Бонч-Бруевич погрузился в глубокое молчание, задумчиво созерцая, кому из двух вождей быть под «солнцем» новой жизни, а также вопрошая свой богатый внутренний мир, на чьей стороне быть ему самому. Он не спешил, помня житейскую мудрость, что всему своё время, и понимал, что весь этот инцидент, в конце концов, утрясётся, уляжется и примет конечные формы краеугольного камня марксизма, как тесто при выпечке яблочного пирога. Надо только иметь терпение.
Матросы стояли, не шелохнувшись, вытянувшись по стойке «смирно». Казалось, они превратились в скульптурные изваяния.
– А вы что застыли? – обратился к ним Ильич. – Кто революцию спасать будет?
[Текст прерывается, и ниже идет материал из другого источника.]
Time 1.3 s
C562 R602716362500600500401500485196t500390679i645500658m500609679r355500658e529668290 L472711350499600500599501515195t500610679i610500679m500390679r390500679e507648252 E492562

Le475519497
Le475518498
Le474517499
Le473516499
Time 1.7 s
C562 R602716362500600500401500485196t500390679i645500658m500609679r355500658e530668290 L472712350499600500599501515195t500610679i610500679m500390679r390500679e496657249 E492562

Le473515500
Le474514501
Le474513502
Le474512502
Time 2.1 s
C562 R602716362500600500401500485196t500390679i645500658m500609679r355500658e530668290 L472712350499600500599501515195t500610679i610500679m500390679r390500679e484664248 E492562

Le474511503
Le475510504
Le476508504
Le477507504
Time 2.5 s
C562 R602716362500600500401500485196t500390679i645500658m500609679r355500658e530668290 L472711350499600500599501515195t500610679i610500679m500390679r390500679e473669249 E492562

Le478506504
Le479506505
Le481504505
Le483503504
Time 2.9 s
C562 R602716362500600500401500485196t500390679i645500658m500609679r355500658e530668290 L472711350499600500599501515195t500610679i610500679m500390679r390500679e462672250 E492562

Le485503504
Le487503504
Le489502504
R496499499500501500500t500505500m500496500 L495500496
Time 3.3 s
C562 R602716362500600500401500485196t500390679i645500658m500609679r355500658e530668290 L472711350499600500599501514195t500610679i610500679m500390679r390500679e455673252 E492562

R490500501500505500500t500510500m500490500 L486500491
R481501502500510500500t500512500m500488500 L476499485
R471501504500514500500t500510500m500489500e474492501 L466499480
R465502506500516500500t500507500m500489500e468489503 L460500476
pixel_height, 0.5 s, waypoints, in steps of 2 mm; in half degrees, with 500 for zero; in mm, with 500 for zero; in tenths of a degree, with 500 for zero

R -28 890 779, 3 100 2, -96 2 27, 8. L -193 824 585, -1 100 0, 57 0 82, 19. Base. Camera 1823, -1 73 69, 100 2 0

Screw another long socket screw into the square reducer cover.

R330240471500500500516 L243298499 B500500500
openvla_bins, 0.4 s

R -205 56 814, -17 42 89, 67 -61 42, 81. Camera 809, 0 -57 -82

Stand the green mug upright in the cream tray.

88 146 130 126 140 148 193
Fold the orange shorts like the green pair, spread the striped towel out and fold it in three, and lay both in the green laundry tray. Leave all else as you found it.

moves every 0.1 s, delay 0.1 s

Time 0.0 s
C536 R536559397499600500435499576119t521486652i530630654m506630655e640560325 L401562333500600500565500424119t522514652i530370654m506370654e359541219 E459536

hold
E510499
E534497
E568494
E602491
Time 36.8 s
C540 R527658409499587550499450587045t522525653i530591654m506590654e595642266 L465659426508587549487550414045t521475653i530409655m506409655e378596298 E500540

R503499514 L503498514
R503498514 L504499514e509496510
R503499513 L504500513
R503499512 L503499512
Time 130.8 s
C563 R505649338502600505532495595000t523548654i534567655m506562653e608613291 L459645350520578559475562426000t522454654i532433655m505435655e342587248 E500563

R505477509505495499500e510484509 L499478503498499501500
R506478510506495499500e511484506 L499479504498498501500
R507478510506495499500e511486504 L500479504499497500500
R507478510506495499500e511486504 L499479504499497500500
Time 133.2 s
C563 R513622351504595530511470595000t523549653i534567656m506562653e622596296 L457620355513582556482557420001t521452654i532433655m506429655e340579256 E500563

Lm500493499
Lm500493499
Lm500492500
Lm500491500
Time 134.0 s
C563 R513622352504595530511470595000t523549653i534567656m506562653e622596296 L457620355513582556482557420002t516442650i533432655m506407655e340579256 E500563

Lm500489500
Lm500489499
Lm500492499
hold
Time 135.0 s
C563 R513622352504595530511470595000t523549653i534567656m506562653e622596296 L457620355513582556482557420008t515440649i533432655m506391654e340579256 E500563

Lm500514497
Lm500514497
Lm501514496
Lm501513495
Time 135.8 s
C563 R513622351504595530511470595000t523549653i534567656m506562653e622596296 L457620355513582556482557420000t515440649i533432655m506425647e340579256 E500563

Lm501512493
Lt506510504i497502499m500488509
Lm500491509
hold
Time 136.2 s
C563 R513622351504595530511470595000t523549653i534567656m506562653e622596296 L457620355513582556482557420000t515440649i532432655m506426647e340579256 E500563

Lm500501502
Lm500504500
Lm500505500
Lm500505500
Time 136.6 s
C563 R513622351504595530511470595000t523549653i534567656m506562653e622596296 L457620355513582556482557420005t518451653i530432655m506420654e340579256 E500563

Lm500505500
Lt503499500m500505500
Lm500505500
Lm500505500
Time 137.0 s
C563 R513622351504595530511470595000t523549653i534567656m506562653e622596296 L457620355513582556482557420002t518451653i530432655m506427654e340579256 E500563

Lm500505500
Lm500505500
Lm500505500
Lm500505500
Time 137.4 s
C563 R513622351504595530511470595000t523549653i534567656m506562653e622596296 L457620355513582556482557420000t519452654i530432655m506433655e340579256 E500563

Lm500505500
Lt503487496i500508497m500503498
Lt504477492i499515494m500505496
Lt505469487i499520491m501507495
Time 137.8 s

У одного из матросов от волнения из рук выпало ружьё. Он попытался его поднять, но руки дрожали и не слушались.
– Дожили, – проворчал Ленин, – такими руками не власть у буржуазии брать, а капусту на зиму солить. Вон! Пошли отсюда вон, халдеи революции.
Канвой в один миг исчез, оставив за собой лишь запах махорки и пота.
– А ты что, птица божья, пасть открыла? На чьей стороне будешь? – обратился Ильич к Ворону. – Отвечай, когда спрашивают, ты за кого – за эсеров, меньшевиков или большевиков?
– Ка-а-а-р! – только что и смог произнести Казимир.
– Что? Дар речи потерял? – вспылил Ленин.
– Владимир Ильич, детство у него было тяжёлое, плюс контузия с Отечественной войны 1812 года, после смертельных схваток с французами на поле брани в Бородине, – вмешался Кузьмич.
– А на Сенатскую площадь на восстание Декабристов тоже летал? – поинтересовался Ленин.
Казимир, с бравадой гусара, кивнул головой.
– Бывалый, значит. Тогда – в ряды партии, без рекомендаций и промедления, ставим на довольствие, как матёрого большевика – осьмушку хлеба и кружку кипятка.
«Боже мой!» – пронеслось в голове у рьяного атеиста Бонч-Бруевича. «Что же это твориться-то, товарищи! Совсем наш Ильич в эмиграции из ума выжил».
Дверь открылась, и в кабинет, чеканя шаг, отбрасывая сапогами длинные полы солдатской шинели, вошёл высокий худощавый человек с бледным лицом.
– С прибытием вас, Владимир Ильич, – сказал он, обводя помещение холодным тяжёлым взглядом уставшего человека.
– Что же это вы, Феликс Эдмундович, штыками меня встречаете? – спросил его Ленин, прищуривая лукавые глаза.
– Смена часовых произведена. Виновные в головотяпстве будут строго наказаны, – ответил Дзержинский, подкашливая в руку. – К вам же, Владимир Ильич, приставлена личная охрана из красногвардейской дружины Путиловского завода.
Ленин, выставив вперёд подбородок и заложив руки за спину ладонью на ладонь, подошёл к Дзержинскому. Внимательно вглядываясь в его лицо, он склонил голову набок. Но искрящиеся жизнью глаза вождя пролетариата так и не смогли заглянуть в душу председателю ВЧК через его непроницаемую маску, будто вырубленную из куска мрамора.
– Помилуйте, батенька, не надо мне никого в надзиратели сватать. Я ими ещё с царской тюрьмы по самое горло сыт. Чем у моих дверей топтаться да стены подпирать, пусть лучше ряды восставших пополнят, а то здесь преданных большевиков по пальцам можно пересчитать. На сто порядочных девяносто мерзавцев. Да и после вашего усердия, зная вашу холодную голову, горячее сердце и чистые руки, опасаюсь, что брать Зимний будет некому.
– Карающий меч революции строг, но справедлив! – сухо отрезал Дзержинский, будто треснула сломанная ветка, и, чуть смягчив тон, добавил: – Хорошо, пусть штурм дворца сам отделит «зёрна от плевел», а потом посмотрим.
– Вот и славненько, – Ленин довольно покачал головой, – но охрану всё же снимите.
– Не положено, – вмешался в разговор Бонч-Бруевич. – Не солидно как-то получается. Вождь пролетариата – и без охраны. Это, позвольте, ни в какие рамки не вмещается. Сейчас в Смольном штаб революции, а не институт благородных девиц.
– Судя по вам, этого не скажешь, – мрачно произнёс Дзержинский. Задержав на минуту своё внимание на весьма странной, притихшей в углу, тройке посетителей, он бросил: – Проходной двор.
Больше не говоря ни слова, Феликс Эдмундович не спеша вышел. В кабинете повисла гнетущая тишина.